You can override global AWS settings on a per-secret basis. For example:

variables:
  AWS_REGION: us-east-1
  AWS_ROLE_ARN: 'arn:aws:iam::123456789012:role/default-role'

multi-region-deployment:
  id_tokens:
    AWS_ID_TOKEN:
      aud: 'sts.amazonaws.com'
    EU_AWS_TOKEN:
      aud: 'sts.amazonaws.com'
  secrets:
    EU_DATABASE_PASSWORD:
      aws_secrets_manager:
        secret_id: eu-app-secrets/database
        field: 'password'
        region: 'eu-west-1'
        role_arn: 'arn:aws:iam::123456789012:role/eu-deployment-role'
        role_session_name: 'gitlab-eu-deployment'
      token: $EU_AWS_TOKEN
      file: false
    US_DATABASE_PASSWORD:
      aws_secrets_manager:
        secret_id: us-app-secrets/database
        field: 'password'
      file: false
  stage: deploy
  script:
    - echo "Deploying to EU region..."
    - deploy-to-eu.sh --db-password $EU_DATABASE_PASSWORD
    - echo "Deploying to US region..."
    - deploy-to-us.sh --db-password $US_DATABASE_PASSWORD

In these examples:

  • aud: The audience, which must match the audience used when creating the federated identity credentials.
  • secret_id: The name or ARN of the secret in AWS Secrets Manager. To retrieve a secret from another account, you must use an ARN.
  • field: Is the specific key in the JSON secret to retrieve.
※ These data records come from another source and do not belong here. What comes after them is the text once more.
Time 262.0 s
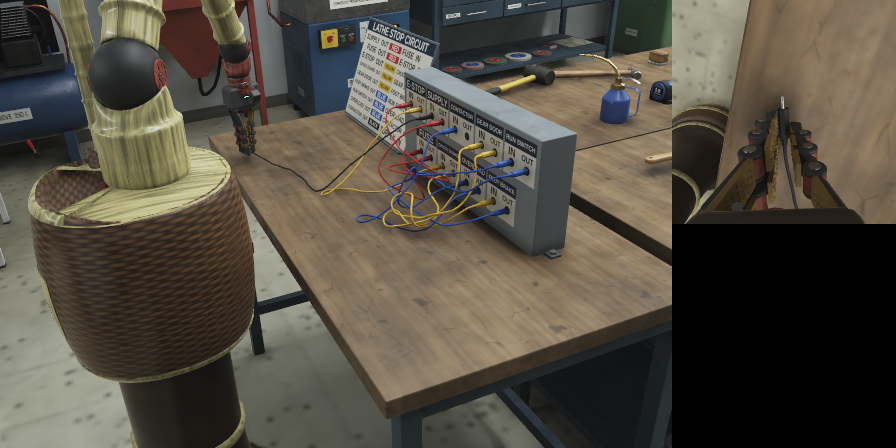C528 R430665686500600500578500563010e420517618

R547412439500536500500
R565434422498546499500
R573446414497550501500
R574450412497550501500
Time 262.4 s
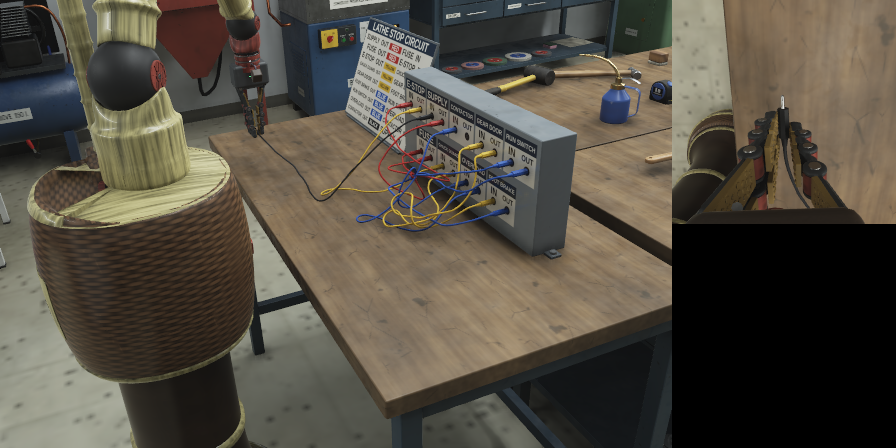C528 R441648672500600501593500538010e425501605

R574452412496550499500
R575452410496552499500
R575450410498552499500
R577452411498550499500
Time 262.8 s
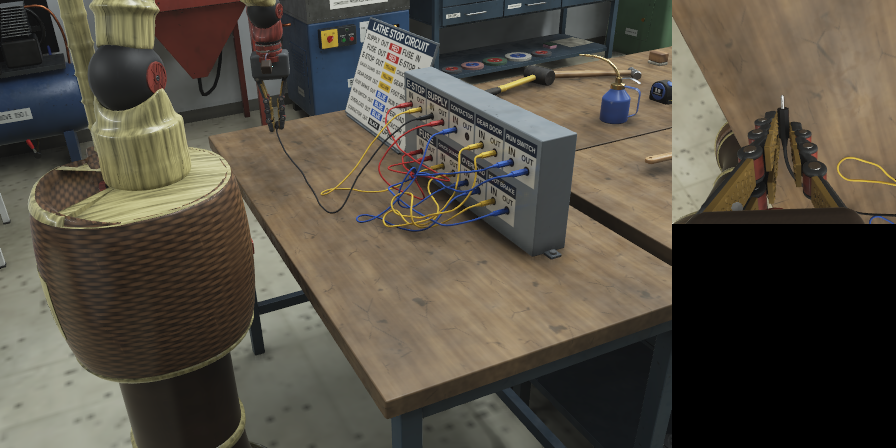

If not specified, the entire secret is retrieved. Field access is only supported for flat JSON secrets (top-level keys only) and supports string, number, and boolean values. For example:
    • password: Accesses the password field.
    • api_key: Accesses the api_key field. token: Specifies which ID token to use for authentication. If not specified, the runner looks for a token named AWS_ID_TOKEN.
  • version_id: Is the unique identifier of a specific version of the secret. If you don’t specify either version_id or version_stage, AWS Secrets Manager returns the AWSCURRENT version.
  • version_stage: The staging label of the version of the secret to retrieve (such as AWSCURRENT or AWSPENDING). You cannot specify both version_id and version_stage for the same secret.
  • region: Overrides the global AWS_REGION for this specific secret.
  • role_arn: Overrides the global AWS_ROLE_ARN for this specific secret.
  • role_session_name: Overrides the global AWS_ROLE_SESSION_NAME for this specific secret.
  • GitLab fetches the secret from AWS Secrets Manager and stores the value in a temporary file. The path to this file is stored in a CI/CD variable, similar to file type CI/CD variables.

Troubleshooting

Refer to OIDC for AWS troubleshooting for general problems when setting up OIDC with AWS.